A trivial example with re-entrance:
private object locker = new object();
public void Method()
{
lock(locker)
{
lock(locker) { Console.WriteLine("Re-entered the lock."); }
}
}
The thread has entered the lock on the same object twice so it must be released twice. Usually it is not so obvious and there are various methods calling each other that synchronize on the same object. The point is that you don't have to worry about a thread blocking itself.
That said you should generally try to minimize the amount the time you need to hold a lock. Acquiring a lock is not computationally expensive, contrary to what you may hear (it is on the order of a few nanoseconds). Lock contention is what is expensive.
Edit
Please read Eric's comments below for additional details, but the summary is that when you see a lock your interpretation of it should be that "all activations of this code block are associated with a single thread", and not, as it is commonly interpreted, "all activations of this code block execute as a single atomic unit".
For example:
public static void Main()
{
Method();
}
private static int i = 0;
private static object locker = new object();
public static void Method()
{
lock(locker)
{
int j = ++i;
if (i < 2)
{
Method();
}
if (i != j)
{
throw new Exception("Boom!");
}
}
}
Obviously, this program blows up. Without the lock, it is the same result. The danger is that the lock leads you into a false sense of security that nothing could modify state on you between initializing j and evaluating the if. The problem is that you (perhaps unintentionally) have Method recursing into itself and the lock won't stop that. As Eric points out in his answer, you might not realize the problem until one day someone queues up too many actions simultaneously.
ThreadPool threads cannot be reused elsewhere just because they went to sleep; they need to finish before they're reused. A thread that is taking a long time in a lock region does not become eligible to run more code at some other independent point of control. The only way to experience lock re-entry is by recursion or executing methods or delegates inside a lock that re-enter the lock.
Let's think about something other than recursion.

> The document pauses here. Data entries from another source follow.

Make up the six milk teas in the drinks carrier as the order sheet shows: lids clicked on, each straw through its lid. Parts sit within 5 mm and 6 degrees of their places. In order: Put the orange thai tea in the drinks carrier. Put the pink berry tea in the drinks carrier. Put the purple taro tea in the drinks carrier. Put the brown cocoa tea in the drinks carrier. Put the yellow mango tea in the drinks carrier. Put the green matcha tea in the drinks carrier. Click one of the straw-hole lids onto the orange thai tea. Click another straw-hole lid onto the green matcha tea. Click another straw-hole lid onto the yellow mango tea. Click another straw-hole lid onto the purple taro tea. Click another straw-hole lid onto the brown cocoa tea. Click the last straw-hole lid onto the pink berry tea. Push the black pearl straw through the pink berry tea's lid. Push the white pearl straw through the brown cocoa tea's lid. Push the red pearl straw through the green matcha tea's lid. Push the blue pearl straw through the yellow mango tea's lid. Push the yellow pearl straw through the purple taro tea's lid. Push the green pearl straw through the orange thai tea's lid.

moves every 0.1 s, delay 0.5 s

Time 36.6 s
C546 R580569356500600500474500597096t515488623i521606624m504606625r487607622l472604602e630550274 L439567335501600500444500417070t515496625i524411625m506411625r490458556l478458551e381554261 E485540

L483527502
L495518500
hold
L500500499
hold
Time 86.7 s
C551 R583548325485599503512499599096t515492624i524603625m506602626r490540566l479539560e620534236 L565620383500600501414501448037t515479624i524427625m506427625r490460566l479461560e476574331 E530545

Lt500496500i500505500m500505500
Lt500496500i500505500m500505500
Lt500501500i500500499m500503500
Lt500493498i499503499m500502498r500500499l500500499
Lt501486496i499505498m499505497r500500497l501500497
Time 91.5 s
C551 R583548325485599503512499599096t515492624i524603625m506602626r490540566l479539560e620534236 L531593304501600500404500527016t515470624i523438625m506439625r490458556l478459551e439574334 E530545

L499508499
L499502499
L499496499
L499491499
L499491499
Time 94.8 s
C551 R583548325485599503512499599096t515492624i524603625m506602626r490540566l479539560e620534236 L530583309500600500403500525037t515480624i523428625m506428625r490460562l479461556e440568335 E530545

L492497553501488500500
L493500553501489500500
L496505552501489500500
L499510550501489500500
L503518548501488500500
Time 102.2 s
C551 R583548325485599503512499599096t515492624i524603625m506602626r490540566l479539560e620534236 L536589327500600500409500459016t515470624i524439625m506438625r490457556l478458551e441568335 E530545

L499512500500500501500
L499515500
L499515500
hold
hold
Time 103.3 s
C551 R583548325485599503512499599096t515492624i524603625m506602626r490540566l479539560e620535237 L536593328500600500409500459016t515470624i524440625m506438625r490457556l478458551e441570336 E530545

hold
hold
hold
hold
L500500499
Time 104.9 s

In some of business logics, they would like to control the behaviors of synchronization.
One of these patterns, they invoke Monitor.Enter somewhere and would like to invoke Monitor.Exit elsewhere later. Here is the code to get the idea about that:
public partial class Infinity: IEnumerable<int> {
IEnumerator IEnumerable.GetEnumerator() {
return this.GetEnumerator();
}
public IEnumerator<int> GetEnumerator() {
for(; ; )
yield return ~0;
}
public static readonly Infinity Enumerable=new Infinity();
}
public partial class YourClass {
void ReleaseLock() {
for(; lockCount-->0; Monitor.Exit(yourLockObject))
;
}
void GetLocked() {
Monitor.Enter(yourLockObject);
++lockCount;
}
void YourParallelMethod(int x) {
GetLocked();
Debug.Print("lockCount={0}", lockCount);
}
public static void PeformTest() {
new Thread(
() => {
var threadCurrent=Thread.CurrentThread;
Debug.Print("ThreadId {0} starting...", threadCurrent.ManagedThreadId);
var intanceOfYourClass=new YourClass();
// Parallel.ForEach(Infinity.Enumerable, intanceOfYourClass.YourParallelMethod);
foreach(var i in Enumerable.Range(0, 123))
intanceOfYourClass.YourParallelMethod(i);
intanceOfYourClass.ReleaseLock();
Monitor.Exit(intanceOfYourClass.yourLockObject); // here SynchronizationLockException thrown
Debug.Print("ThreadId {0} finished. ", threadCurrent.ManagedThreadId);
}
).Start();
}
object yourLockObject=new object();
int lockCount;
}
If you invoke YourClass.PeformTest(), and get a lockCount greater than 1, you've reentered; not necessarily be concurrent.
If it was not safe for reentrancy, you will get stuck in the foreach loop.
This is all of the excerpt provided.